Let us take a look at a relevant case study: LiveRamp. LiveRamp is a data broker, which essentially means their entire business is buying and selling personal data for analytics and advertising purposes (which, distilled, seems to imply that their entire model is a violation of CCPA, though they do not believe this is the case). LiveRamp collects nearly everything about an individual (name, driver’s license information, home address, employment data, all Internet activity, geolocation data, and more) and obtains such data nearly everywhere (“online and offline database providers”). Of course, this is vague on purpose, as the truth would likely be far too startling for a user. If information is coming from everywhere, on everything, how would any sort of opt-out ever be fathomable? The matter is that it is not - opting out is not a reality in the current big data ecosystem and likely never will be.


This is why clarification of the definition that includes analytics as a sale could change the entire ecosystem. True opt-ins are rare and incredibly valuable they are, in fact, the only way to be fully compliant with the CCPA. They cannot be achieved by restricting access to a service unless terms are accepted, as is presently done. 

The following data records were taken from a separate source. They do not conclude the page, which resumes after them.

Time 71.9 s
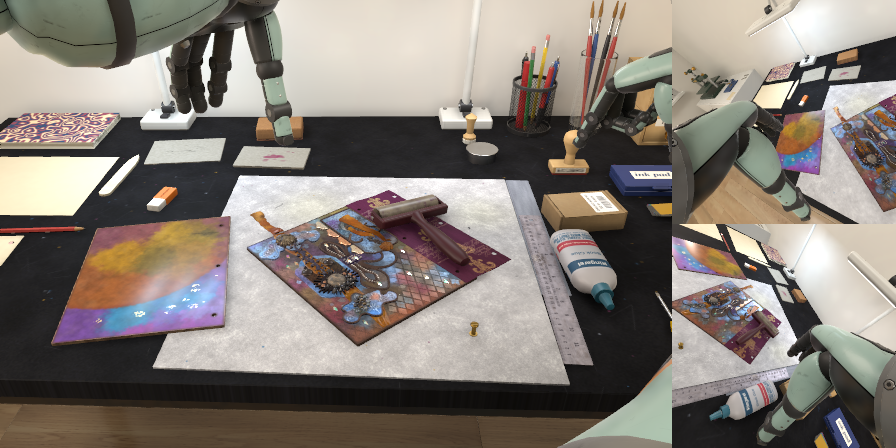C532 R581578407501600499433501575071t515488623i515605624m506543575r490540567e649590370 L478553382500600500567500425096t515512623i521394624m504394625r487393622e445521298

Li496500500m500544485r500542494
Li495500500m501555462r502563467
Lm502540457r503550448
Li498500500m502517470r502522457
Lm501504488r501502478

Businesses could potentially be subject to massive fines up to $2,500 or $7,500 per violation, though it is presently unclear what would constitute a violation. Is each individual cookie a violation? Does each user qualify as one violation if a business or advertiser’s practices as a whole are violative? The answer is yet to emerge, but the fines could be record-breaking. Tech giants have millions upon millions of users and often employ many cookies per user. Though any numerical estimates are mere speculation, the outcome will be closely watched.


The Solution

So what can businesses and advertisers do? The value must be provided for opting in or allowing data to be collected and shared, because as previously discussed, most people will opt-out if they can. Consumers are not stupid - they know the reality of the world we live in and that truly opting out is unrealistic or impossible, which is why they are keen to opt-out of choice is offered. However, 79% of consumers are willing to share their personal & preference data for a reward - meaning the number of opt-outs would drastically decrease to manageable levels. Consumers will accept compensation in return for not opting out. In fact, 75% of consumers say they want to be rewarded for engagement beyond making purchases. Additionally, the value will create a more robust opt-in because users have actively chosen to opt-in rather than opt-out. Beroe, Inc. has found that investment in rewards proves to be the most effective customer acquisition strategy.

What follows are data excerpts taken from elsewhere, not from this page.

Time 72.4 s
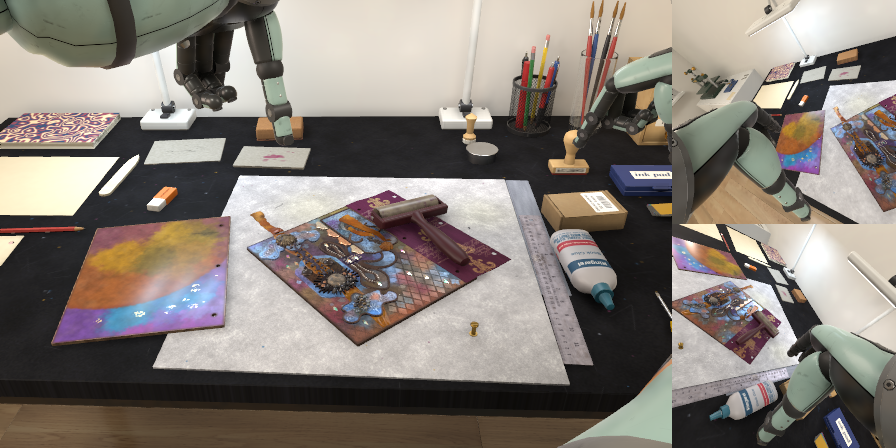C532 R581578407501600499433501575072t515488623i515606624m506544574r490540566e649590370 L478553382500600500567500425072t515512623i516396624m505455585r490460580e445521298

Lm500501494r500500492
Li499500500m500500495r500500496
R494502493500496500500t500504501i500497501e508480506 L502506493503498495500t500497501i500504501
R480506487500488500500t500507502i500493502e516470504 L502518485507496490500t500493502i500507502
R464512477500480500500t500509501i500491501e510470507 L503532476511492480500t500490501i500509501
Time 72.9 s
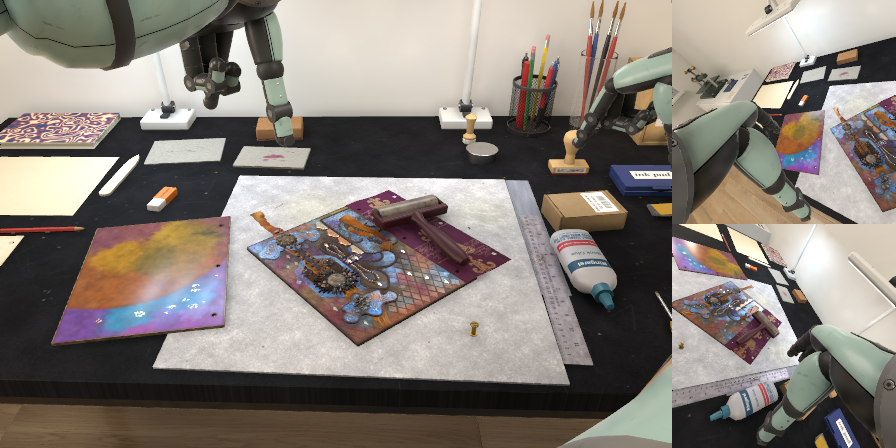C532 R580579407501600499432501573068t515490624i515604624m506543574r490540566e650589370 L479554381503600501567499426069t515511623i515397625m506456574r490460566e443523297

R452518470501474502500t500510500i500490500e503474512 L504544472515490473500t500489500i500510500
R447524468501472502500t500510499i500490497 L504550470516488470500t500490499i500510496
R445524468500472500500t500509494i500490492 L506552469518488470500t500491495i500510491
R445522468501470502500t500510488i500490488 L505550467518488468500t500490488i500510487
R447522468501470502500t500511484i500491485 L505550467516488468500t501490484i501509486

Several types of value can be offered - loyalty programs exist that offer points, cash, cryptocurrency, or other incentives. Money is an easy option, for it is a tangible and immediate benefit to a user. But cryptocurrency presents a more unique and lucrative opportunity. Over 64% of American adults are interested in cryptocurrency, with an even larger portion (some studies suggest over 90%) of the younger generations interested. Cryptocurrency is a particularly attractive method of compensation due to its ability to appreciate value over time. Furthermore,  it can be converted into other nations’ currencies, making it a global solution in a very globalized world.


Furthermore, businesses should be prioritizing first-party data (meaning data they collect themselves, rather than obtain from other sources) over third-party data. In addition, 92% of leading marketers say that using first-party data is critical to growth. 81% of marketers see strong ROI from using first-party data in campaigns. First-party data is also far less likely to run against legislation like the CCPA, which of course, hinges on transferring data from one processor or controller to another. 


In conclusion, for marketers, obtaining their own data from consumers and rewarding consumers for it is the best strategy forward. This will allow for a viable solution that is in line with what consumers support. It would be a choice consumers could feel good about that may keep them returning to a brand. Furthermore, it’s compliant, which is always the best choice.